Author Topic: Randomizing  (Read 1448 times)

 So basically I'm trying to learn to use randoms, they're pretty weird and confuse me. I'm trying to make a piece of code that basically randomizes into two little "sections"

I believe I use cases for randoming, I'm not sure, if not correct me.

Okay so I want the code to work like this, when the player does the function, it randomizes out of the two.

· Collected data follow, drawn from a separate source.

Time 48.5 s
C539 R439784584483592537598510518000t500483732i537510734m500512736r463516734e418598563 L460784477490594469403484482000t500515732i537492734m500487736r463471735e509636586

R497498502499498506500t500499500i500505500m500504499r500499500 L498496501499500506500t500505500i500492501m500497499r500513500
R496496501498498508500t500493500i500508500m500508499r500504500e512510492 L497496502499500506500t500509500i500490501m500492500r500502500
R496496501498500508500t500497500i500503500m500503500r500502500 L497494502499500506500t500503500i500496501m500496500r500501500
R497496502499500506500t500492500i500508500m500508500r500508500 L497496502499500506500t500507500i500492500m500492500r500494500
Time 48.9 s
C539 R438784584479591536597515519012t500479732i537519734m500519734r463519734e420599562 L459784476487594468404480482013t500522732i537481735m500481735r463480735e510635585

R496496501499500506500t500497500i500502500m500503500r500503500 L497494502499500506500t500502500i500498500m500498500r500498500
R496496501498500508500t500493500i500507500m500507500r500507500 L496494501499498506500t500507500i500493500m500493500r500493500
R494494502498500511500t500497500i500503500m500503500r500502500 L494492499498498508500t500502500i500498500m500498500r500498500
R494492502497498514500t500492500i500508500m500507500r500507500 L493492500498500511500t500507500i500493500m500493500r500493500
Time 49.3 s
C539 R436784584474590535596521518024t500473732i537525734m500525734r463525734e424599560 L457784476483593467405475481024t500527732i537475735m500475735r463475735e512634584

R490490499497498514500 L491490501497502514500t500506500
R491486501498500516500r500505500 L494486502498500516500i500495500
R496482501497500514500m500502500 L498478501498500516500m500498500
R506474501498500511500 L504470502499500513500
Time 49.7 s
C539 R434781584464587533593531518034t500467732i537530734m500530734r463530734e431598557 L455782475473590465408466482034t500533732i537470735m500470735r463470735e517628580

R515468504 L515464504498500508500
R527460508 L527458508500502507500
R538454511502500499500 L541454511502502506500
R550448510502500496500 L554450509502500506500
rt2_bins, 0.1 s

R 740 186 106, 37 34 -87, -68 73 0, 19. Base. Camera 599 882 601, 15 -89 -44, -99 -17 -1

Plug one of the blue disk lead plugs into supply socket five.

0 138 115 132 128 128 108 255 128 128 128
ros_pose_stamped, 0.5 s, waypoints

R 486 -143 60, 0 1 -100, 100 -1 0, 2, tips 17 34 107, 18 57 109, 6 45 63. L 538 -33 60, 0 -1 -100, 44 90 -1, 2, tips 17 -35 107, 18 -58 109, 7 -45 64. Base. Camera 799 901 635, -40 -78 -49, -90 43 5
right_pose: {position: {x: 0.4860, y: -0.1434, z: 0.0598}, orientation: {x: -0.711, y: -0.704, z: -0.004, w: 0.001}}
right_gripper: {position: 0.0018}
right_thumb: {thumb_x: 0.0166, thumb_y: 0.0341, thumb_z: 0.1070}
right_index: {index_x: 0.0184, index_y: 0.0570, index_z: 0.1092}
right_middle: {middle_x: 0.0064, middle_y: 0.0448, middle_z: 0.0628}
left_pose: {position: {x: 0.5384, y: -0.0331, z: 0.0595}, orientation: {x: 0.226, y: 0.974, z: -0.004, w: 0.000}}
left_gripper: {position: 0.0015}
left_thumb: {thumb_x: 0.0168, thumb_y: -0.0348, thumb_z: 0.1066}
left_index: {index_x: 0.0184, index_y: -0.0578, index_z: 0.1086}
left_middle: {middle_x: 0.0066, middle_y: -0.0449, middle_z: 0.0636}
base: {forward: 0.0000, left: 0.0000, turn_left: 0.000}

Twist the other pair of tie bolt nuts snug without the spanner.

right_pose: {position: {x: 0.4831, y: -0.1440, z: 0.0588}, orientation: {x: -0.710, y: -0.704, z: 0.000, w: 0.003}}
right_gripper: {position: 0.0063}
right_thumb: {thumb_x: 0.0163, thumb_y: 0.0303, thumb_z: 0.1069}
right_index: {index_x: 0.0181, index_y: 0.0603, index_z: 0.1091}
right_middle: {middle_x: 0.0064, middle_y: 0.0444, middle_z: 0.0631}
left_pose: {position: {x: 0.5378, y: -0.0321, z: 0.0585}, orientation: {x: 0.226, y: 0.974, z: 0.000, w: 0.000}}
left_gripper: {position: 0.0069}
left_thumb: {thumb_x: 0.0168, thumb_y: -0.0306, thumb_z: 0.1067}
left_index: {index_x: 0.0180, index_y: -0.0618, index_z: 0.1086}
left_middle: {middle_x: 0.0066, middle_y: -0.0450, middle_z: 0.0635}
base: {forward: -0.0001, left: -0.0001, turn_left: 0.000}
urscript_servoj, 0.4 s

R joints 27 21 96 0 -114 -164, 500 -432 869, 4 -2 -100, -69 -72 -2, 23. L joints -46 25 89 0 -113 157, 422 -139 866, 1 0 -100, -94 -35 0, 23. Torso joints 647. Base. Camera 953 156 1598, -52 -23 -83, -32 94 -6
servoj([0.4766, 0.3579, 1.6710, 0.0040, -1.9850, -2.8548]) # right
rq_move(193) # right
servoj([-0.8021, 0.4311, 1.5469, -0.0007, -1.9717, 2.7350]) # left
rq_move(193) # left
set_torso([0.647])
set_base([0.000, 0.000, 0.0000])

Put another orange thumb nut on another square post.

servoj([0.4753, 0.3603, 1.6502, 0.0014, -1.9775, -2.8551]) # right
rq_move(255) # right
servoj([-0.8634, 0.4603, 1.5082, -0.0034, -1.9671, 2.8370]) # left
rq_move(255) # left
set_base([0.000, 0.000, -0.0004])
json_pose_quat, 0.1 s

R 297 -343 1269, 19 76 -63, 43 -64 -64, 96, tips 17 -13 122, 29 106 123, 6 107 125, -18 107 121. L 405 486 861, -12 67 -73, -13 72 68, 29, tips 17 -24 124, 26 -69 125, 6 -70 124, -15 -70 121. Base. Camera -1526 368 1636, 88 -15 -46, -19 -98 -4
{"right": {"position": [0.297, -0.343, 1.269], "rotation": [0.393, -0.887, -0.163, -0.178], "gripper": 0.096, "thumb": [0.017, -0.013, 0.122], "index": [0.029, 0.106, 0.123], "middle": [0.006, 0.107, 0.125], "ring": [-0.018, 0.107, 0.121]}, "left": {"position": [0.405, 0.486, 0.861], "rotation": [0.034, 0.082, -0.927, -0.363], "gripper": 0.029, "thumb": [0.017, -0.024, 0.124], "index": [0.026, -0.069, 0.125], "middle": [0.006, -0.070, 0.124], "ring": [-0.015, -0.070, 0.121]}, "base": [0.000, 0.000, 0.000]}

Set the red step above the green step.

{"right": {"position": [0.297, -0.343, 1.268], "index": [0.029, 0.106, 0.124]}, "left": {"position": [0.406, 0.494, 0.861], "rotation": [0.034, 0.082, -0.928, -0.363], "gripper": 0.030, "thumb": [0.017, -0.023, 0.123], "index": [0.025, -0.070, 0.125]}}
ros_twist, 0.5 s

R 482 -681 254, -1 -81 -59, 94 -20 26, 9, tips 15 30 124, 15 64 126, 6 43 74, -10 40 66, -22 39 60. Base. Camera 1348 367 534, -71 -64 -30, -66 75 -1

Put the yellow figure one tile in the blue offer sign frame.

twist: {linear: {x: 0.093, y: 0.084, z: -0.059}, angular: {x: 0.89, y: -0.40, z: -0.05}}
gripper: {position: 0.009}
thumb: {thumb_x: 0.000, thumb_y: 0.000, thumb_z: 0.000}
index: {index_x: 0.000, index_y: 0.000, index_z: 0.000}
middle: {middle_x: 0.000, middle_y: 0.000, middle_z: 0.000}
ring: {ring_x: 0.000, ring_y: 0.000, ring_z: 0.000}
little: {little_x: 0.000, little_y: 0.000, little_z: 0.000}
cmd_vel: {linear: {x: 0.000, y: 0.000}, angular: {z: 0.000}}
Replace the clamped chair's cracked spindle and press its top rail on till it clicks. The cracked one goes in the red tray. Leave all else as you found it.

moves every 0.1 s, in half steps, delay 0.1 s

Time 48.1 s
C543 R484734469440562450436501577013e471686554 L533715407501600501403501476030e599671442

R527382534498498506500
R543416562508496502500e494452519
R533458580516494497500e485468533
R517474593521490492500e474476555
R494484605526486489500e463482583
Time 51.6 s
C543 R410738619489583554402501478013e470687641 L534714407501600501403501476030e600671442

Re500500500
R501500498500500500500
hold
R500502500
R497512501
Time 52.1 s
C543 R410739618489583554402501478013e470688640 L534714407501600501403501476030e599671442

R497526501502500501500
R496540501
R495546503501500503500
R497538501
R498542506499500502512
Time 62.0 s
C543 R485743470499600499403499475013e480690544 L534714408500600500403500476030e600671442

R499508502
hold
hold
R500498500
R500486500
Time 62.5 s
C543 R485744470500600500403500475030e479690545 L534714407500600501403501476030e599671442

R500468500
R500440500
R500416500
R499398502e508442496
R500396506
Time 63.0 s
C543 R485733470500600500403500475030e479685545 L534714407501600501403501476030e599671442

If you get one, nothing happens, if you get two, it then starts another separate randomize which is randomizing 100-1000.

Also, how would I find a random person on the server?

Random Player:

function getRandomPlayer()
{
   for(%i=0;%i<ClientGroup.getCount();%i++)
      %pl[%i] = ClientGroup.getObject(%i);
   return %pl[getRandom(0,%i)];
}


Random number thing

function randomNumberthing(%client)
{
   %num = getRandom(1,2);
   if(%num == 2)
      nextRandomThing(%client);
}
function nextRandomThing(%client)
{
   %num = getRandom(100,1000);
}

Random Player:

function getRandomPlayer()
{
   for(%i=0;%i<ClientGroup.getCount();%i++)
      %pl[%i] = ClientGroup.getObject(%i);
   return %pl[getRandom(0,%i)];
}

cool, so torquescript doesn't care about variables initialized being in loops, and doesn't clear them after?
that'd be handy, better than how java does it, sorta like you don't need to declare what type a variable is

Random Player:

function getRandomPlayer()
{
   for(%i=0;%i<ClientGroup.getCount();%i++)
      %pl[%i] = ClientGroup.getObject(%i);
   return %pl[getRandom(0,%i)];
}


That is rather inefficient. More optimally:

Code: [Select]
function getRandomPlayer()
{
if ( !( %cnt = clientGroup.getCount() ) )
{
return -1;
}

return clientGroup.getObject( getRandom( 0, %cnt - 1 ) );
}

That is rather inefficient.
Not only inefficient, but may even bring undesired results.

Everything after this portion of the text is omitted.